Ohne darauf einzugehen, lockerte Mephisto den Druck wieder. Er wollte fair bleiben und seinem Gast eine schmerzlose Entscheidungsfindung ermöglichen. Schließlich war man zivilisiert. »Also noch einmal: Wo ist Kassiopeias Herz?«

»Was soll das sein? Ich kenne keine Kassiopeia!«

»Ts, ts, ts. Sich dumm zu stellen ist in dieser Situation keine gute Strategie.«

Erneut zog er die Daumenschraube an, dieses Mal stärker, bis ein Knacken zu hören war, gefolgt von einem gellenden Aufschrei.
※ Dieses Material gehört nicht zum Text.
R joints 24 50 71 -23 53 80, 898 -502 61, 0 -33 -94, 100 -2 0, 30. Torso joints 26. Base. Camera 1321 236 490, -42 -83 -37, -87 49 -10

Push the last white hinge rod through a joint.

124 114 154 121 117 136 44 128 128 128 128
Da Theodore Hobbs über zehn Finger verfügte, der Mann in Schwarz ein geduldiger Pragmatiker war und zudem dringend eine Antwort auf seine Frage benötigte, dauerte das Verhör noch eine ganze Weile. Schließlich gab sich Mephisto geschlagen. Sein Gefangener hatte anscheinend tatsächlich keine Ahnung.

»Ich werde dich jetzt nach Hause bringen, Theodore.«

»Wirklich?« Obwohl die Stimme schmerzverzerrt klang, lag unverkennbar Hoffnung darin.
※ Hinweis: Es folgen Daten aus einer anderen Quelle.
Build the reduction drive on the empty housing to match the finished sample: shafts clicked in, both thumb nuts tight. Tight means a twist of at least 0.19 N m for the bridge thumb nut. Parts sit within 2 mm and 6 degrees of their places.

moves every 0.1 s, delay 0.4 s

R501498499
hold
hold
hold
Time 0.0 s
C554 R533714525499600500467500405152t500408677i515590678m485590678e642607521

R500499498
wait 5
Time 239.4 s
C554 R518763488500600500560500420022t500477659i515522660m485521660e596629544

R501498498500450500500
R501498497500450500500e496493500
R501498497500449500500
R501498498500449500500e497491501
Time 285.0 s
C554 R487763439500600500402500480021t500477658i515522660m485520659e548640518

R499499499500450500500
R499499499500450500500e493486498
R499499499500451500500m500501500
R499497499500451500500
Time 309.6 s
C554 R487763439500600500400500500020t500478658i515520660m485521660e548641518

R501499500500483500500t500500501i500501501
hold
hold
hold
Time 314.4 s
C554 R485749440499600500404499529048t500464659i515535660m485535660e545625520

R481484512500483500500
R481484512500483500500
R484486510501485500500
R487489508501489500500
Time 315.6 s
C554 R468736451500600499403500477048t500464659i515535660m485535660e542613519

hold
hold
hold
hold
Der Mann in Schwarz löste die Fesseln, stützte den schwer verletzten Theodore Hobbs beim Gehen und half ihm draußen beim Einsteigen in die Kutsche.

»Natürlich. Ich werde dich persönlich in deiner Wohnung abliefern. Abbey Road Nummer drei, vierter Stock, nicht wahr?«

1. Mayfair

Der Blick vom Frühstücksraum des Sebastian Club ging hinunter auf die Berkeley Square Gardens, ein großzügig angelegtes Rechteck, in dem hochgewachsene Platanen Schatten spendeten. An einem unverhältnismäßig heißen Sommertag wie diesem war das ein Segen, eine friedliche Oase im rastlosen Treiben Londons. Freddie zählte mindestens acht Kinderwagen, die von adrett gekleideten Nannys durch die Anlage geschoben wurden. Üppig bepflanzte Blumenrabatten spiegelten den Reichtum des Stadtviertels wider. Hier, in Londons Herz, hielt sich nur auf, wer es sich leisten konnte. Ausschließlich die Kinder von reichen und hochwohlgeborenen Leuten wurden in dieser Gegend spazierengefahren. Die Eltern sahen ihre Sprösslinge für gewöhnlich etwa eine Stunde täglich, sofern Mutter und Vater sich die Zeit dafür nahmen. Ansonsten befanden sie sich rund um die Uhr in Gesellschaft ihrer Gouvernanten, die für sämtliche Erziehungsfragen verantwortlich waren. Bei den Kindermädchen wiederum herrschte ein ebenso striktes Klassensystem wie bei ihren Arbeitgebern. Eine Nanny in Diensten eines Earls würde sich im Park nur mit einer Kollegin austauschen, die für eine ebenso wichtige Familie tätig war. Daher bildeten sich täglich Grüppchen, gab es Außenseiter und auch Gouvernanten, die von allen misstrauisch beäugt oder gar beneidet wurden.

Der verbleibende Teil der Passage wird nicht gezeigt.